And Barbadians can only do so if they create an effective people’s movement.

This view was shared with a small gathering at the political discussion forum, the University of Independence Square, last Saturday evening by one of the principals involved, David Comissiong.

The political activist and attorney expressed shock and dismay at Minister of Housing Denis Kellman’s remarks in the media last week that the Port Ferdinand marina had rights to the land, which the residents did not as squatters.

He had strong words for Kellman, stating: “Port Ferdinand has rights. These black people who reside in Six Men’s, some of whom their families have resided there for generations, in the eyes of the minister, these black people are squatters with no rights. How dare they complain? He dismissed them as if they did not exist.

“I would like to tell the minister that all the land in Barbados has been paid for many times over by the blood, sweat and tears of the ancestors of the black people of this country. This land has been paid for through centuries of slave labour.

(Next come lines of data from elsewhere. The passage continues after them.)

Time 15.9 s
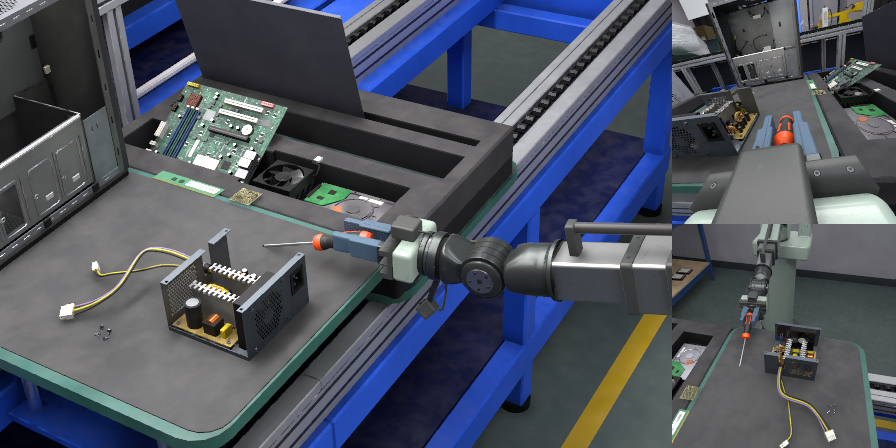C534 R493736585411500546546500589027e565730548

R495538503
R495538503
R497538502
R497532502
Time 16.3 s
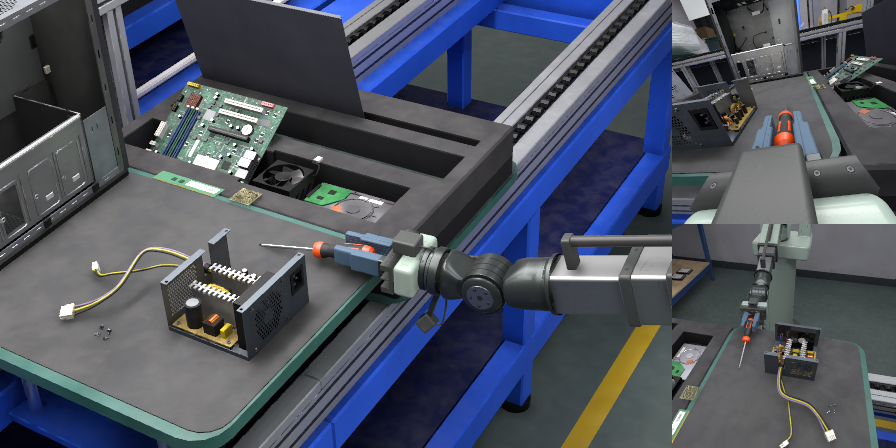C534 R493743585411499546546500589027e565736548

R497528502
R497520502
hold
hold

“It has been paid for and you dismiss black people who, their mother lived there, their grandmother lived there. Some wealthy expatriate [comes], you dismiss these people and tell them they are squatters, they have no rights.”

If the Government was going to dismiss these people, Comissiong asked who would defend or assist them.

“It has to be a people’s movement,” he said. “I am convinced that the key to the future of Barbados has to be a people’s movement, and if we bring together a people’s movement, there is a lot we can teach each other.”

Lawyer and activist Robert “Bobby” Clarke later told the crowd that the land in Six Men’s was acquired by the Government under the Barbados Labour Party, with promises to fix it for the residents, but maintained nothing was done.

One possible fix now, he suggested, was for Government to take a now vacant ten acres and create a housing development of some sort that could, if properly planned, accommodate about 100 families from the displaced areas.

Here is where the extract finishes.